You can do it with me: “I just pull rivets/In all areas/I can’t get anything under my hand/But you need one/And you can’t find one/Then come running to me right away.” In the 1982 fun song, Frank Schöbel presents himself as a clown-esque victim of circumstances. But in truth he never crossed his own lines. Despite attempts to recruit him, he did not spy for state security, and he also refused to join the state party SED.

Christmas in family: A classic is this song from the album of the same name from 1985. With over two million records sold, it is considered the most successful Amiga sound carrier of all time. Several songs are reminiscent of the Christian origins of the festival, which the ideologues would have liked to have forgotten in the 1950s and 1960s.

We don’t need no more lies: Superficially, the song written by Bernd opinioner (“A little peace”) is a love song. But he’s full of allusions to the situation in the summer of 1989. “We’re not hiding anything anymore/Because we’ve learned/By keeping quiet you lose yourself,” it says. Schöbel was unloaded from the big republic birthday show in the Palace of the Republic for the 40th GDR anniversary. Even later he could become political. In “People wake up” from the album “No matter what happens” (2006) it says: “And again and again empty promises and lots of questions/too many wars, too little peace, but the DAX cannot complain.”
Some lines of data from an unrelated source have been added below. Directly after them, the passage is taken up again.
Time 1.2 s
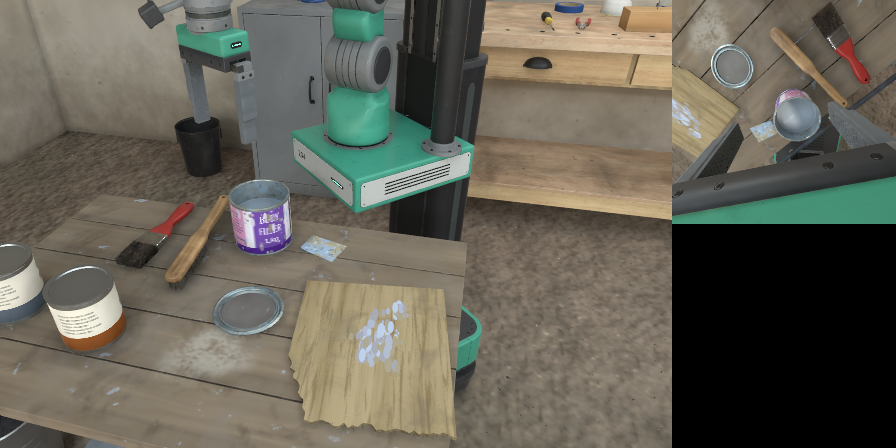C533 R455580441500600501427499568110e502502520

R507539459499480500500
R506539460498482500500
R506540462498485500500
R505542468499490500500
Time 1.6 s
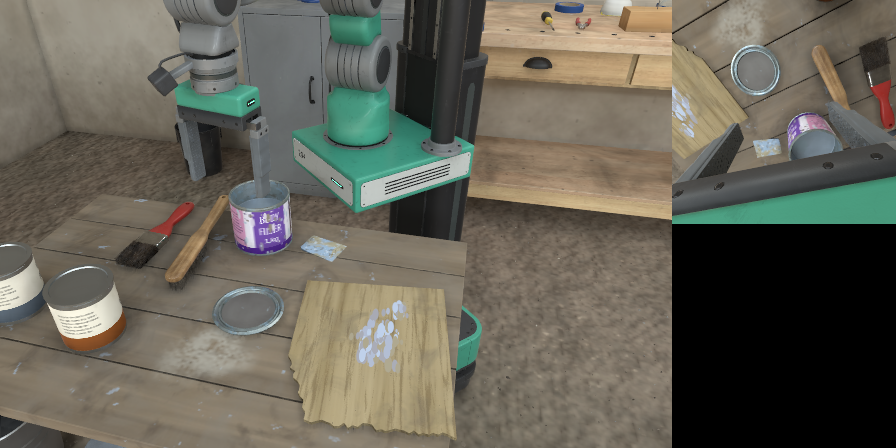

Thank you dear friends: a courage song (2020) and a declaration of love to his fans: “Thank you dear friends, no matter what you do/Hold each other, that feels so good now/Thank you dear friends, it wasn’t always easy/Me too can count on you /Especially at this time.”


Service:

Tickets for music history(s) with Frank Schöbel on February 19th at Klaffenbach Castle in Chemnitz are available in the “Freie Presse” shops.

book tip “Thank you, dear friends – an autobiography by Frank Schöbel with heart and attitude”, Verlag Bild and Heimat, 352 pages, 26.99 euros.